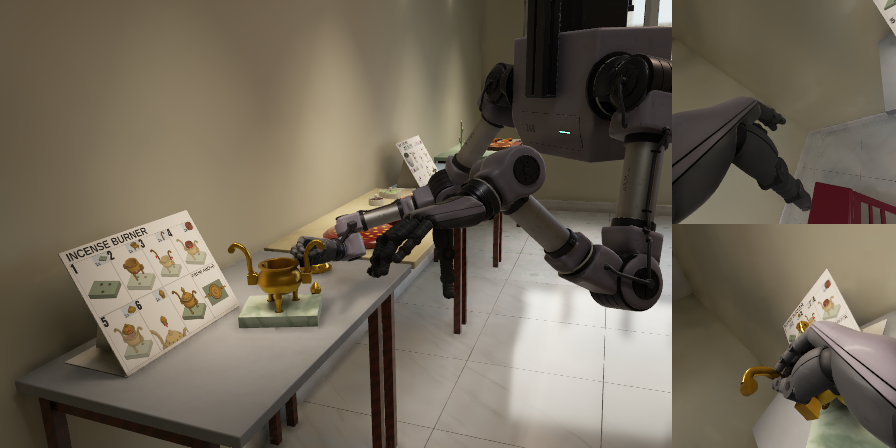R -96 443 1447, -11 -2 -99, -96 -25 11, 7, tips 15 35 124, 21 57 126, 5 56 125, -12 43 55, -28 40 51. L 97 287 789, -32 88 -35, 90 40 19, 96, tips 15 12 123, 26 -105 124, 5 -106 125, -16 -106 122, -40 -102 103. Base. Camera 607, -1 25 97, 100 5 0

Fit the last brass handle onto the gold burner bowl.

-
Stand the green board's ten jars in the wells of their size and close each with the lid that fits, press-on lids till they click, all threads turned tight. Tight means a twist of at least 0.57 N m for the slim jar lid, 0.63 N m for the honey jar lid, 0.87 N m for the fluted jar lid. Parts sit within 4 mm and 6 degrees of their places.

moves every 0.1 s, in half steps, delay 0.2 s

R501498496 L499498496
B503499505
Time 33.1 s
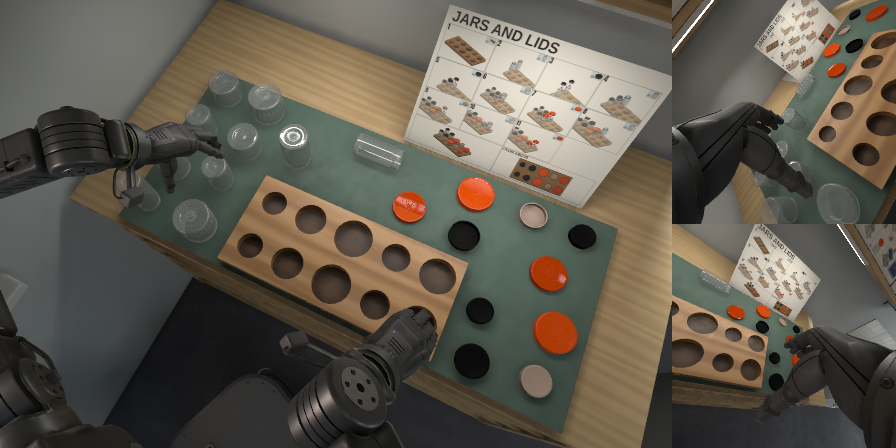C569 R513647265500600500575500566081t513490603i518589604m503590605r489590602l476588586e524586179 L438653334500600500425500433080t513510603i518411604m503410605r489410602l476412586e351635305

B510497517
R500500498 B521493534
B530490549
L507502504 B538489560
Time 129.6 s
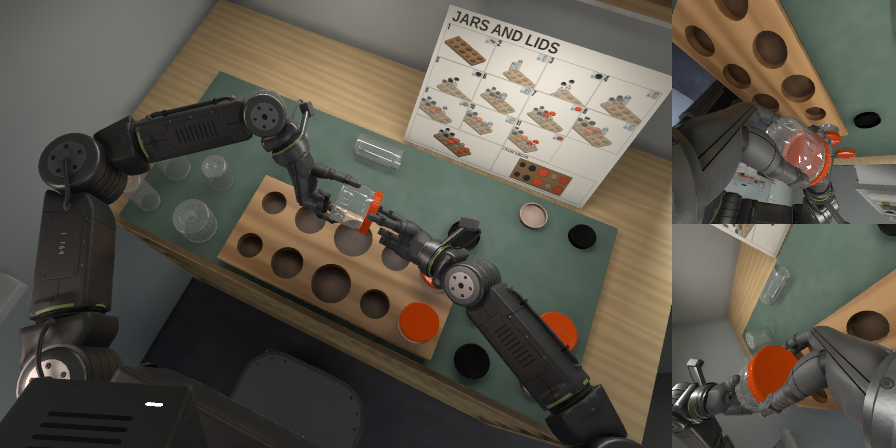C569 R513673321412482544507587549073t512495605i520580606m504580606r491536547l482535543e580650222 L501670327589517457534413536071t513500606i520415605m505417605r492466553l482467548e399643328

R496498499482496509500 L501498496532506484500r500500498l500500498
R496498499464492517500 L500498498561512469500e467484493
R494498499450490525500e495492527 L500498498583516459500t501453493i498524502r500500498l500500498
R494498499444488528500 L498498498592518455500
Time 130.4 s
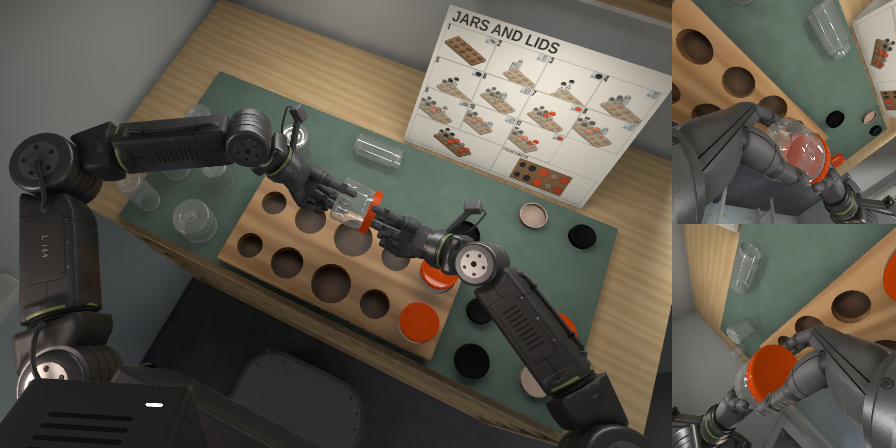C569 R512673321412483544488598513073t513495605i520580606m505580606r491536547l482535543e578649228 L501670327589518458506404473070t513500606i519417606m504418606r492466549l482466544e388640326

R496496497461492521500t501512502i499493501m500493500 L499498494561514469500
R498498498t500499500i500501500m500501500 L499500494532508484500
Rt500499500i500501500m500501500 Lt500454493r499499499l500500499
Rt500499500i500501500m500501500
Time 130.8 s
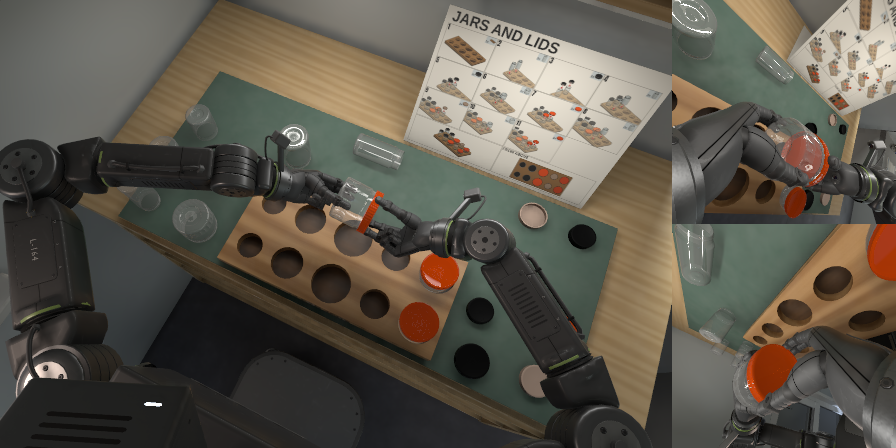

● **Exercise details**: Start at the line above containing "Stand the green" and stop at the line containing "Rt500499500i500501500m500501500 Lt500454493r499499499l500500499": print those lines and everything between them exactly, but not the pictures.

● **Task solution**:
Stand the green board's ten jars in the wells of their size and close each with the lid that fits, press-on lids till they click, all threads turned tight. Tight means a twist of at least 0.57 N m for the slim jar lid, 0.63 N m for the honey jar lid, 0.87 N m for the fluted jar lid. Parts sit within 4 mm and 6 degrees of their places.

moves every 0.1 s, in half steps, delay 0.2 s

R501498496 L499498496
B503499505
Time 33.1 s
C569 R513647265500600500575500566081t513490603i518589604m503590605r489590602l476588586e524586179 L438653334500600500425500433080t513510603i518411604m503410605r489410602l476412586e351635305

B510497517
R500500498 B521493534
B530490549
L507502504 B538489560
Time 129.6 s
C569 R513673321412482544507587549073t512495605i520580606m504580606r491536547l482535543e580650222 L501670327589517457534413536071t513500606i520415605m505417605r492466553l482467548e399643328

R496498499482496509500 L501498496532506484500r500500498l500500498
R496498499464492517500 L500498498561512469500e467484493
R494498499450490525500e495492527 L500498498583516459500t501453493i498524502r500500498l500500498
R494498499444488528500 L498498498592518455500
Time 130.4 s
C569 R512673321412483544488598513073t513495605i520580606m505580606r491536547l482535543e578649228 L501670327589518458506404473070t513500606i519417606m504418606r492466549l482466544e388640326

R496496497461492521500t501512502i499493501m500493500 L499498494561514469500
R498498498t500499500i500501500m500501500 L499500494532508484500
Rt500499500i500501500m500501500 Lt500454493r499499499l500500499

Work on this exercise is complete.